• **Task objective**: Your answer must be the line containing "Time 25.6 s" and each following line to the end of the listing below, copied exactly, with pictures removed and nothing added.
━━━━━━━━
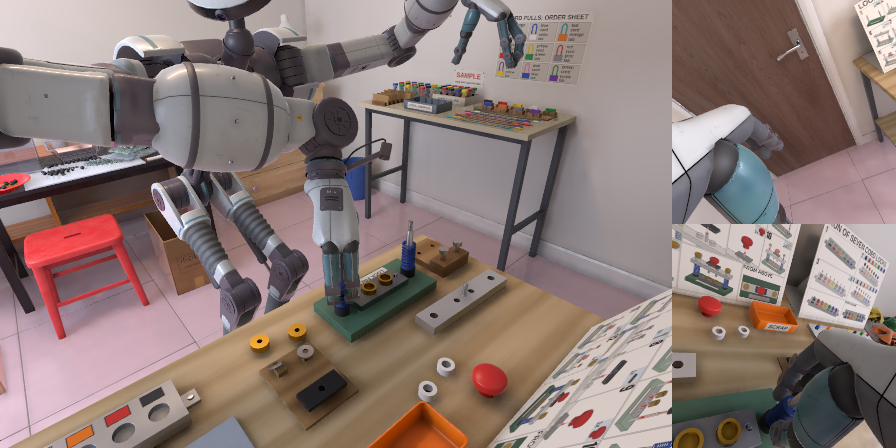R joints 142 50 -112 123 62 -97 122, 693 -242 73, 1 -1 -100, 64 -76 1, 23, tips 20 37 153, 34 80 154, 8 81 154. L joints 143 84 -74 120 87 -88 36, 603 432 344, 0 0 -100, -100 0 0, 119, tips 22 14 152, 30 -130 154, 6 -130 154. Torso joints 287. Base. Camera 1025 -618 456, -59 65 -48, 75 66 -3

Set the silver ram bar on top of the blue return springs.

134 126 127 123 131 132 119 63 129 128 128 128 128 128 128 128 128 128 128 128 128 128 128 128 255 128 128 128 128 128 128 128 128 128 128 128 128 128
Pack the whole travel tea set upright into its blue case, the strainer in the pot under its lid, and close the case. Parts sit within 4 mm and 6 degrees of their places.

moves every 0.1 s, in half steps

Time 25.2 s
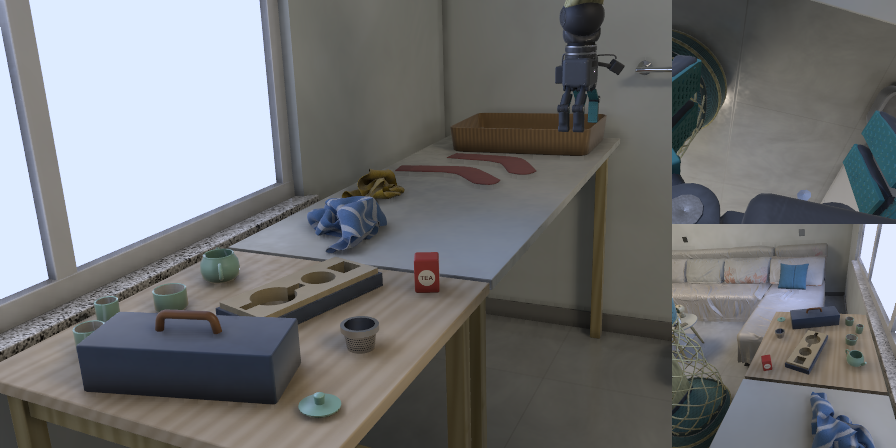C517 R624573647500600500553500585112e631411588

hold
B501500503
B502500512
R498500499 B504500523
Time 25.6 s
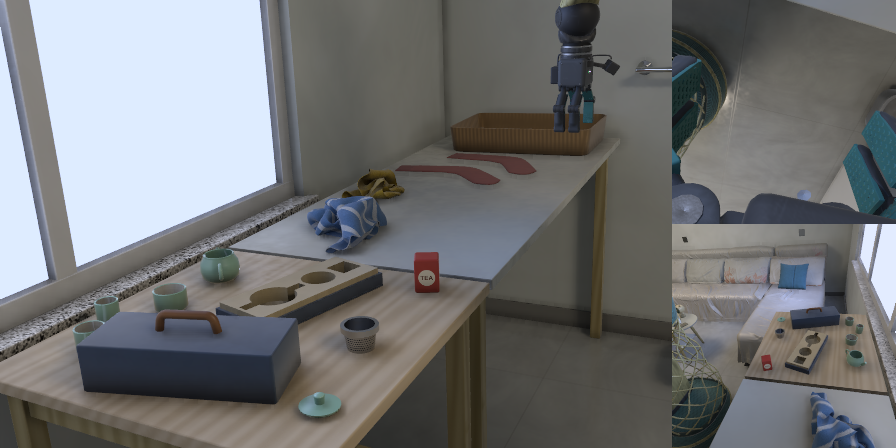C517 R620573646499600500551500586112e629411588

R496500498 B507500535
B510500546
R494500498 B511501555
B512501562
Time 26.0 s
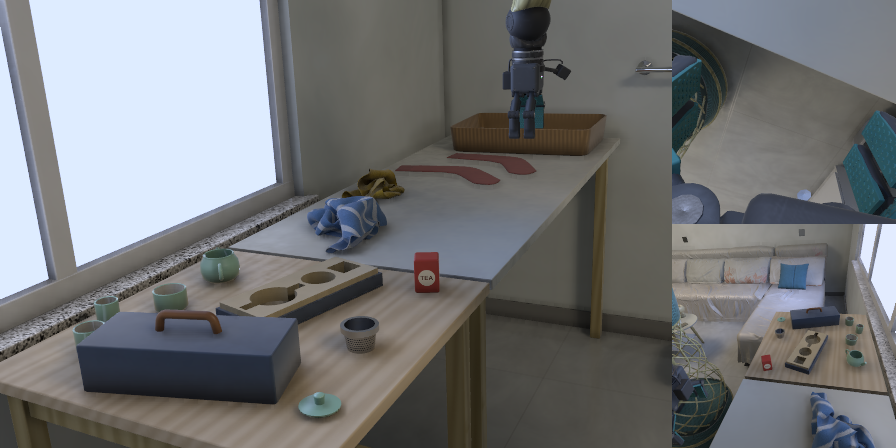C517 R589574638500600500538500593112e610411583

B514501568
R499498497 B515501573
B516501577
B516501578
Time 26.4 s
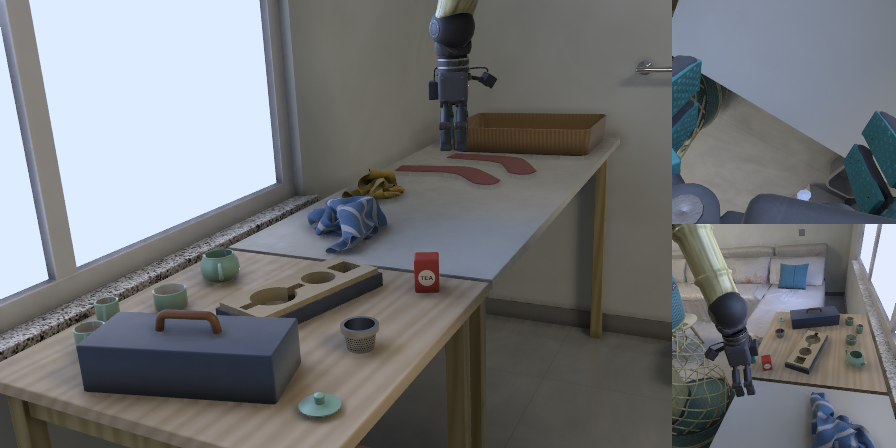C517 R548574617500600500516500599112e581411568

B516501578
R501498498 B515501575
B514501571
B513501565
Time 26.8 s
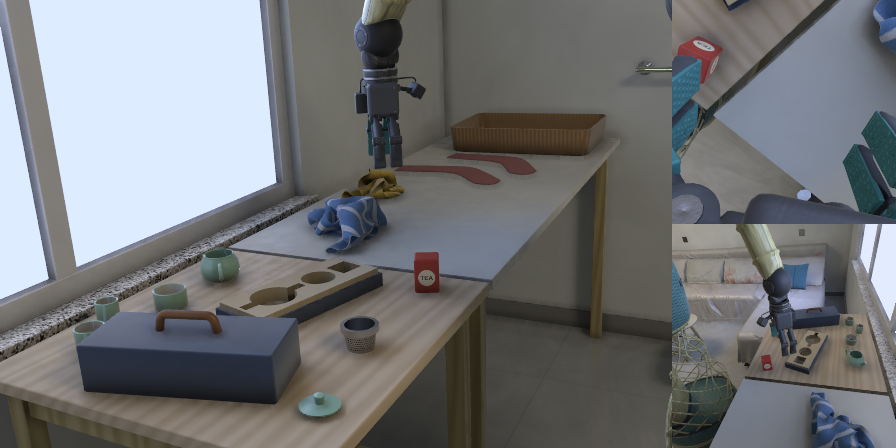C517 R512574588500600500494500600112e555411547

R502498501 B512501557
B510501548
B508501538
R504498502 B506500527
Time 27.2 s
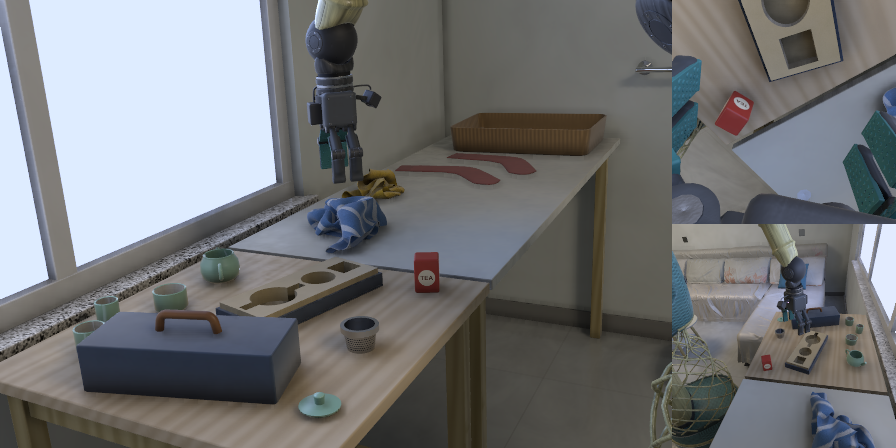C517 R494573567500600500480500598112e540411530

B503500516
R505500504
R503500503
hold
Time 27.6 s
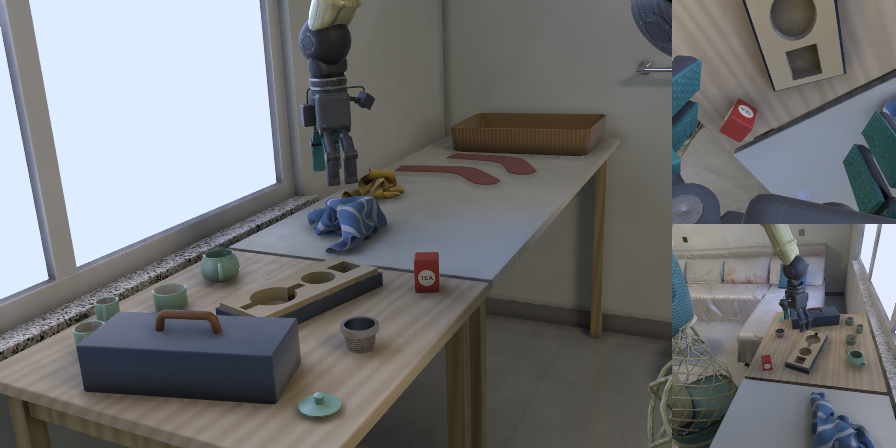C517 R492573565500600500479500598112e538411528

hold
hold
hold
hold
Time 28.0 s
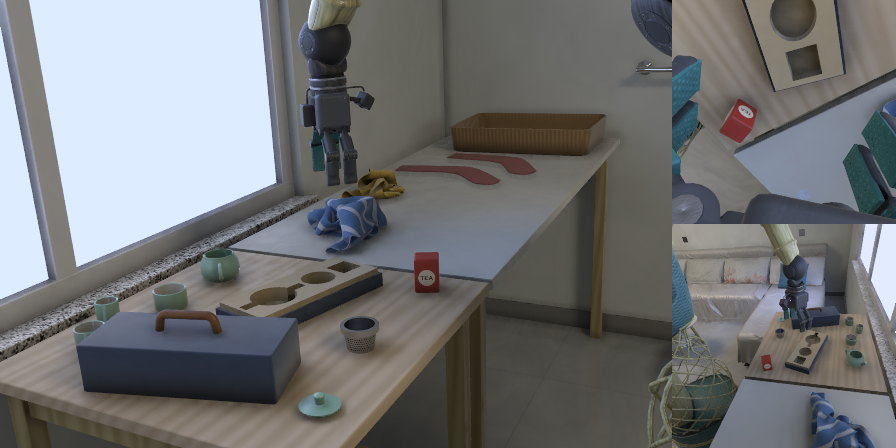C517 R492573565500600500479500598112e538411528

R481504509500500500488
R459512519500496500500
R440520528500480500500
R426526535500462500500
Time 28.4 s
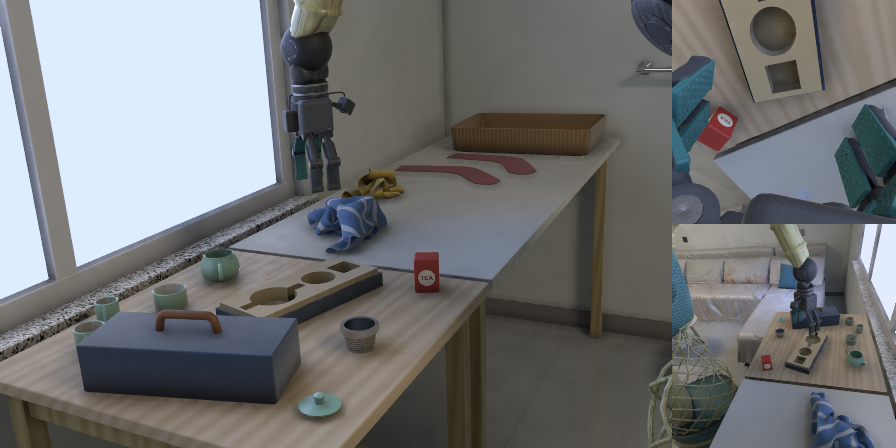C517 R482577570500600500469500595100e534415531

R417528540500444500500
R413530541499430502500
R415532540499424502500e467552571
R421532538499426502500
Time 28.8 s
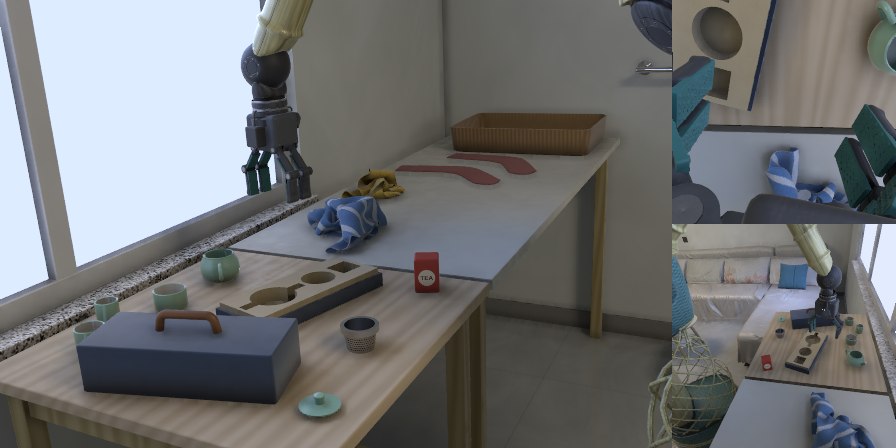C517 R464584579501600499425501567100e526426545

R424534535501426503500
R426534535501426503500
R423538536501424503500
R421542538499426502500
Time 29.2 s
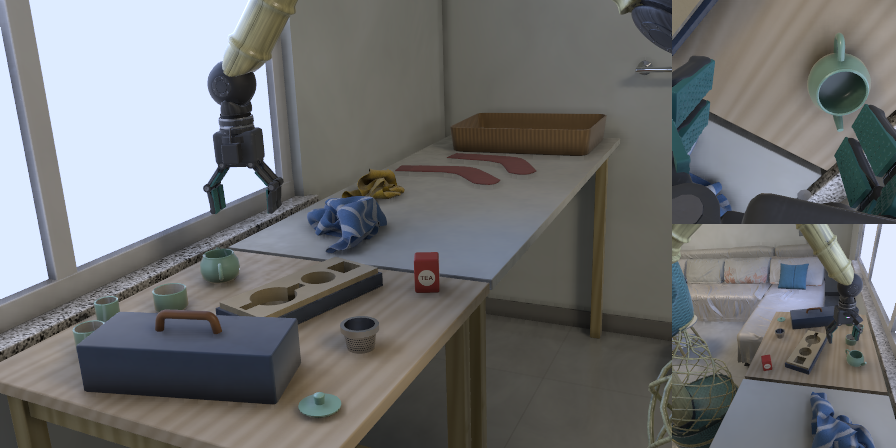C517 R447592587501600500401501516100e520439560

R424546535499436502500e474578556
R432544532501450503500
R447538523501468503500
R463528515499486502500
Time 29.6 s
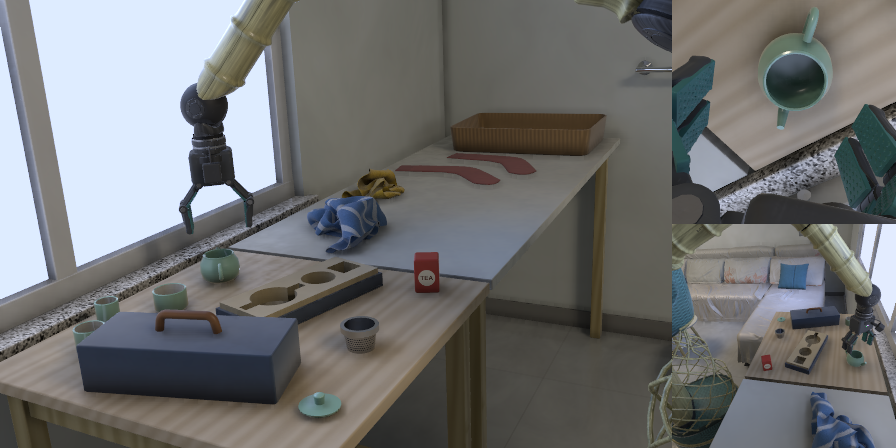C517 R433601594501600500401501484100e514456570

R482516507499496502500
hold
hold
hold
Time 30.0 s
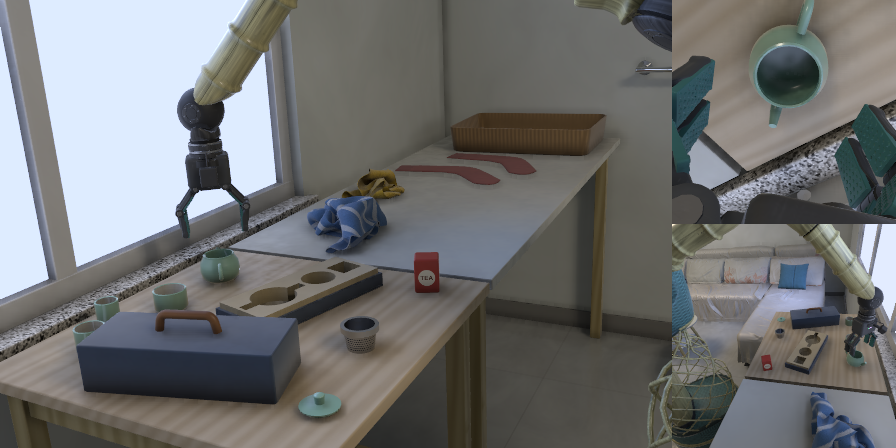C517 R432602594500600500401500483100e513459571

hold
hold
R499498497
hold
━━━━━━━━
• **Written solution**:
Time 25.6 s
C517 R620573646499600500551500586112e629411588

R496500498 B507500535
B510500546
R494500498 B511501555
B512501562
Time 26.0 s
C517 R589574638500600500538500593112e610411583

B514501568
R499498497 B515501573
B516501577
B516501578
Time 26.4 s
C517 R548574617500600500516500599112e581411568

B516501578
R501498498 B515501575
B514501571
B513501565
Time 26.8 s
C517 R512574588500600500494500600112e555411547

R502498501 B512501557
B510501548
B508501538
R504498502 B506500527
Time 27.2 s
C517 R494573567500600500480500598112e540411530

B503500516
R505500504
R503500503
hold
Time 27.6 s
C517 R492573565500600500479500598112e538411528

hold
hold
hold
hold
Time 28.0 s
C517 R492573565500600500479500598112e538411528

R481504509500500500488
R459512519500496500500
R440520528500480500500
R426526535500462500500
Time 28.4 s
C517 R482577570500600500469500595100e534415531

R417528540500444500500
R413530541499430502500
R415532540499424502500e467552571
R421532538499426502500
Time 28.8 s
C517 R464584579501600499425501567100e526426545

R424534535501426503500
R426534535501426503500
R423538536501424503500
R421542538499426502500
Time 29.2 s
C517 R447592587501600500401501516100e520439560

R424546535499436502500e474578556
R432544532501450503500
R447538523501468503500
R463528515499486502500
Time 29.6 s
C517 R433601594501600500401501484100e514456570

R482516507499496502500
hold
hold
hold
Time 30.0 s
C517 R432602594500600500401500483100e513459571

hold
hold
R499498497
hold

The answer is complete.